Новость о помолвке Черчилля вскоре стала известна обществу. «Уверен, этот союз придаст вам новые силы, – написал Морли, – и облегчит крутой и тяжелый подъем, который вам предстоит». Через два дня Черчилль был в Суонси, где, выступая с большой речью на тему англо-германских отношений, обрушился с критикой на тех, кто пытается распространять в стране слухи, что война между Великобританией и Германией неизбежна. «Морская политика любой партии, которая хочет удержаться у власти, – говорил он, – должна базироваться на разумных мерах защиты своих берегов. Это обеспечит Британии мирное развитие и в то же время избавит нас от проклятия континентального милитаризма. Не существует столкновения интересов – крупных, важнейших интересов – между Британией и Германией ни в одной части мира. Они одни из наших лучших партнеров, и, если с ними что-то случится, не знаю, что произойдет с рынком нашей страны».
Тем, кто утверждал, что Германия представляет угрозу, Черчилль сказал: «Двум великим народам не за что драться. Нет такого приза, за который можно было бы соперничать, и нет места, где можно было бы столкнуться. Есть тысяч пятнадцать смутьянов, жуликов и ворчунов в Британии и Германии, кто говорит об опасности войны и хочет этой войны. А что остальные? Что остальные сотни миллионов человек, живущих на островах и в Германии? Неужели мы все такие бараны? Неужели демократия двадцатого века настолько слаба, что не может проявить свою волю? Неужели мы все станем куклами и марионетками, которых можно дергать за веревочки вопреки нашим интересам, а мы будем биться в отвратительных конвульсиях? Нет, у меня глубокая и неколебимая вера во внутреннюю доброту великого народа. Я верю, что трудящиеся всего мира имеют общие интересы. Я верю, что так называемая «международная солидарность трудящихся» является огромным благом, дарованным всем народам».
Весь август Черчилль предавался размышлениям о процедуре арбитража, которая вынуждала его вмешиваться в каждый трудовой конфликт в торговле или промышленности.
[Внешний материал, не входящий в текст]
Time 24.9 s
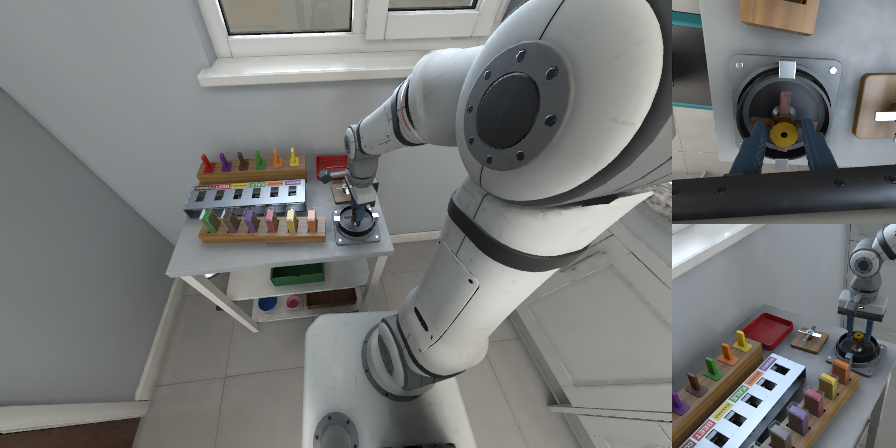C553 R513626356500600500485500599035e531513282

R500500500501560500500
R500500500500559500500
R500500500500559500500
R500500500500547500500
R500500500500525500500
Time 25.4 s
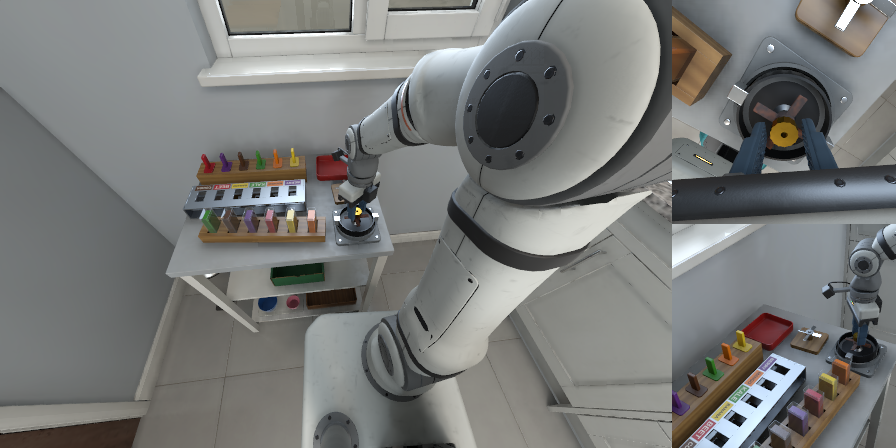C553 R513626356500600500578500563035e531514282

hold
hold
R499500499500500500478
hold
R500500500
В начале сентября он понял, что требуется некая более формальная и постоянная структура. Он предложил создать действующий третейский суд, состоящий из двух представителей рабочих, двух предпринимателей и председателя, назначаемого Министерством торговли. Суд должен собираться в любое время, когда этого потребуют обе стороны. Кабинет одобрил план Черчилля, и он немедленно был приведен в действие. В течение двенадцати месяцев суд разобрал семь трудовых споров.
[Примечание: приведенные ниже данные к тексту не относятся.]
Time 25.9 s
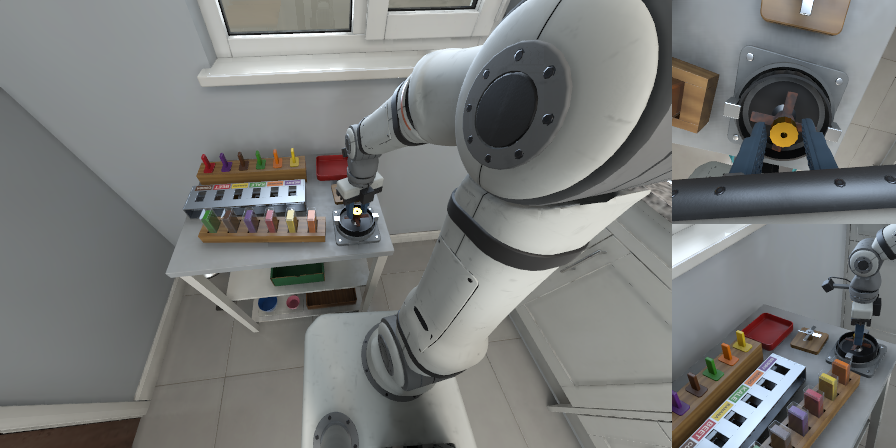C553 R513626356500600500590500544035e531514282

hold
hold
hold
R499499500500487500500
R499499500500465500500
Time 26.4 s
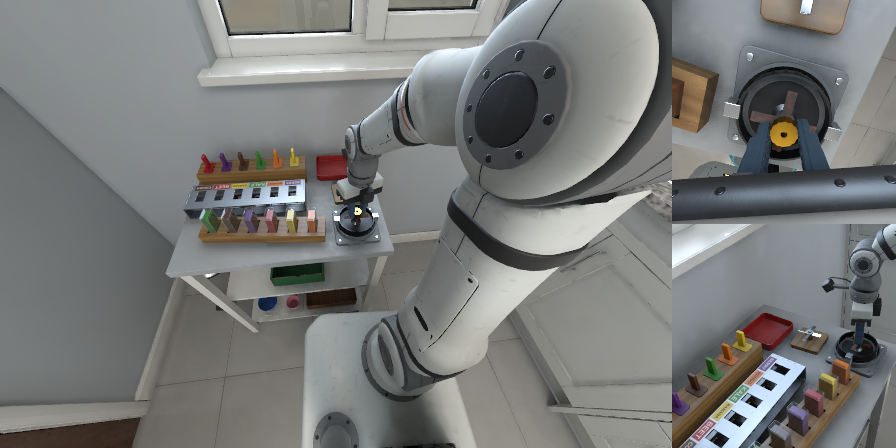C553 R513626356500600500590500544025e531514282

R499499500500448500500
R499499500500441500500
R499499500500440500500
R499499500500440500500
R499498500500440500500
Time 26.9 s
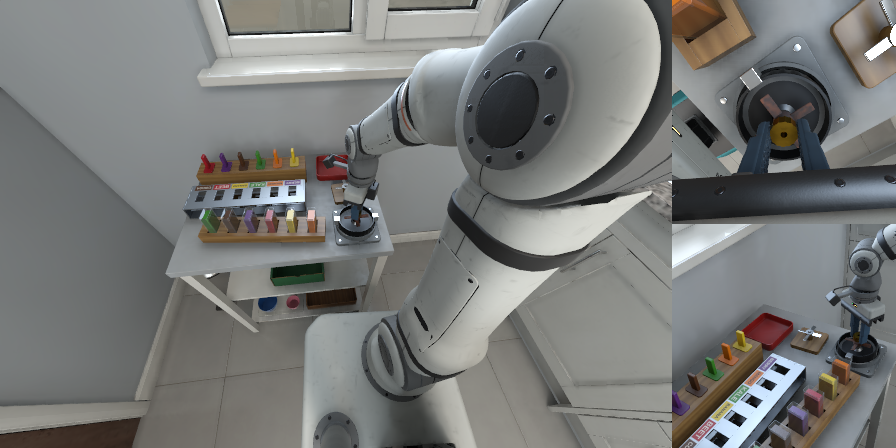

Черчилль и Клементина планировали свадьбу на середину сентября. Но даже в этот короткий период помолвки невеста заколебалась. «Она увидела лицо единственной реальной соперницы, которую ей доведется узнать за все пятьдесят семь лет супружеской жизни, – писала позже ее дочь Мэри, – и в какой-то момент струсила». Этой соперницей была общественная жизнь и политика, которая, по словам ее дочери, «имела постоянные притязания на его время и интересы». Пока Клементина раздумывала, брат Билл напомнил ей в письме, что она уже разорвала две помолвки и что ей не стоит выставлять себя на посмешище и унижать такого популярного человека, как Черчилль. «Но сильнее братских увещеваний, – писала Мэри, – подействовали тепло, энергичная настойчивость Черчилля и его абсолютная уверенность в будущем, которые смели одолевающие ее сомнения».